When Educational Neuroscience Works! The Case of Reading Disability

From D. Willingham's Science and Education Blog

By Daniel Willingham
January 27, 2014

I’ve often written that it’s hard to bring neuroscientific data to bear on issues in education (example here). Hard, but not impossible. Dorothy Bishop offered similar concerns on her blog Saturday. A study from Guinevere Eden’s lab provides a great example of how it can be done.

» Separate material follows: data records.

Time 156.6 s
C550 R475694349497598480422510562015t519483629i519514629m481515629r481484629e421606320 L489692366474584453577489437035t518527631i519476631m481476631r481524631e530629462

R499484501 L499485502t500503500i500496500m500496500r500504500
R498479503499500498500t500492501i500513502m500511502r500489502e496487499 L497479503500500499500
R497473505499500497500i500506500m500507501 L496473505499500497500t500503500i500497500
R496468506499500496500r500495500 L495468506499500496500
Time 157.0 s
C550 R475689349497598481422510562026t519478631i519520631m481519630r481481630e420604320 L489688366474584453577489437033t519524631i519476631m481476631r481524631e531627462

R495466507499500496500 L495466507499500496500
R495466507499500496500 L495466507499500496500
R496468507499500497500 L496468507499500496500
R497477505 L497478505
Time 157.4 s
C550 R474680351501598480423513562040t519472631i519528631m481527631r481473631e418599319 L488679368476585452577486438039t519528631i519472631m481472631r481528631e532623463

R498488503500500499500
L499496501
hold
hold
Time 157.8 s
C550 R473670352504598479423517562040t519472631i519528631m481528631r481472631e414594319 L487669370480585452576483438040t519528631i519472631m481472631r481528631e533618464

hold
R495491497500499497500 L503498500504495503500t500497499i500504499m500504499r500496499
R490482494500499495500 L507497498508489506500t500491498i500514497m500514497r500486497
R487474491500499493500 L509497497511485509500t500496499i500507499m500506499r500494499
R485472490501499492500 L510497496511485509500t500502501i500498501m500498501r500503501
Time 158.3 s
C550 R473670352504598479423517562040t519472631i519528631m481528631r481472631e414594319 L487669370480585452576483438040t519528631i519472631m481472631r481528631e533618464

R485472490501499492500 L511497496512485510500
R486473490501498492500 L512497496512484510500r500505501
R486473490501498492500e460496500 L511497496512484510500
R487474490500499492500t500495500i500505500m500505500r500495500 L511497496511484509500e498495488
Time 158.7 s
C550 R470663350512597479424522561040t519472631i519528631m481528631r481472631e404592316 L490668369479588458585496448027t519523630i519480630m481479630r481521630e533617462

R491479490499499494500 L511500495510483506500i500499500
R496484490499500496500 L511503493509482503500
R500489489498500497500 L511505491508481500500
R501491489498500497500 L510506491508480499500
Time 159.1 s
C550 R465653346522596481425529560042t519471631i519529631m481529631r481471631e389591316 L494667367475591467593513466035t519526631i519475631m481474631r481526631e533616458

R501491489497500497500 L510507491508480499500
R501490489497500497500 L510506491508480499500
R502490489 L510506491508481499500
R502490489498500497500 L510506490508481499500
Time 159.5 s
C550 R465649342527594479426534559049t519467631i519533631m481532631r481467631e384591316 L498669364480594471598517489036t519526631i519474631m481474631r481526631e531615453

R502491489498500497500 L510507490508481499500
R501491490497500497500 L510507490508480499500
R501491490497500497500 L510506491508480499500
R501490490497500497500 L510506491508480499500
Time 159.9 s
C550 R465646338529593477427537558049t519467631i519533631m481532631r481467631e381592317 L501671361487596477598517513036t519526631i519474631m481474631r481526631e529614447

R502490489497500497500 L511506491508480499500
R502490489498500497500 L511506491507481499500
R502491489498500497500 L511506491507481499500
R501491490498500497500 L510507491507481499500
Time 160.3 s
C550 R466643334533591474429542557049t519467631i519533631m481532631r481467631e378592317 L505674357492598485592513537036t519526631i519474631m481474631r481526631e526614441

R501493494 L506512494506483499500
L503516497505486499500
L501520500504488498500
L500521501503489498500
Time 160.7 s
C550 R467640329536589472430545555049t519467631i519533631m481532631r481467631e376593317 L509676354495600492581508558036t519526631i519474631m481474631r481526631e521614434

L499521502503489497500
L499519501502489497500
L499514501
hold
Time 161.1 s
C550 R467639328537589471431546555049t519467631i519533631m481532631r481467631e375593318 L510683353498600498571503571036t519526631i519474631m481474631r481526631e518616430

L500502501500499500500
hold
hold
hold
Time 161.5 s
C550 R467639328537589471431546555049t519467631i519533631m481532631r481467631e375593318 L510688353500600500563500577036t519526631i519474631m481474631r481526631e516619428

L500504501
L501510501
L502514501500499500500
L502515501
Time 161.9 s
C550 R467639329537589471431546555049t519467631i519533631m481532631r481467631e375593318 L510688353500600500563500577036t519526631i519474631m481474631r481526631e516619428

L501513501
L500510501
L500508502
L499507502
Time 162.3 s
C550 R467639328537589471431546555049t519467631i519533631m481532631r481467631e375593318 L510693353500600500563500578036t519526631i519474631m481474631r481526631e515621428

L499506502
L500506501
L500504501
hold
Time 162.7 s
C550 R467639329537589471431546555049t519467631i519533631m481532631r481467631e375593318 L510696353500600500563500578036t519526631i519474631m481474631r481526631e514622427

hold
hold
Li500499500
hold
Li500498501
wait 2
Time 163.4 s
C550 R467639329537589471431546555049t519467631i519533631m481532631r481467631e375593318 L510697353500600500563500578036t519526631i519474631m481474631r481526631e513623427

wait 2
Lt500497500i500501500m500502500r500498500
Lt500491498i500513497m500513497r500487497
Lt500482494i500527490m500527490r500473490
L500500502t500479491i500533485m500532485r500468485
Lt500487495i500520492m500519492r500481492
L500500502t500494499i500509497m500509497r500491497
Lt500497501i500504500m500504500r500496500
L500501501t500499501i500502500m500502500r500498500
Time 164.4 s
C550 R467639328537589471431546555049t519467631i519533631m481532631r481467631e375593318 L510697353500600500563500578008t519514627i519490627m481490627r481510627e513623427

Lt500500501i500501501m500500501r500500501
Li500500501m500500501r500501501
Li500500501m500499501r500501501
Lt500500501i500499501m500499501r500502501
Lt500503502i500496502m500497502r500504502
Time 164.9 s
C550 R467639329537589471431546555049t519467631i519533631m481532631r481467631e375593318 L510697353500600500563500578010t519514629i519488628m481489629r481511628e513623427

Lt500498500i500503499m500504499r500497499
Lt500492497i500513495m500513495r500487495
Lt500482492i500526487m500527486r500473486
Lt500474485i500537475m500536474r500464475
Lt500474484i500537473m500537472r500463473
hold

It concerns the magnocellular theory of dyslexia (Stein, 2001). According to this theory, many varieties of reading disability have, at their core, a problem in the functioning of the magnocellular layer of the lateral geniculate nucleus of the thalamus. This layer of cells is known to be important in the processing of rapid motion, and people with developmental dyslexia are impaired on certain visual tasks entailing motion, such detecting coherent motion amongst a subset of randomly moving dots, or discriminating speeds of objects.

The most widely accepted theory of reading disability points to a problem in phonological awareness—hearing individual speech sounds. The magnocellular theory emphasizes that phonological processing does not explain all of the data.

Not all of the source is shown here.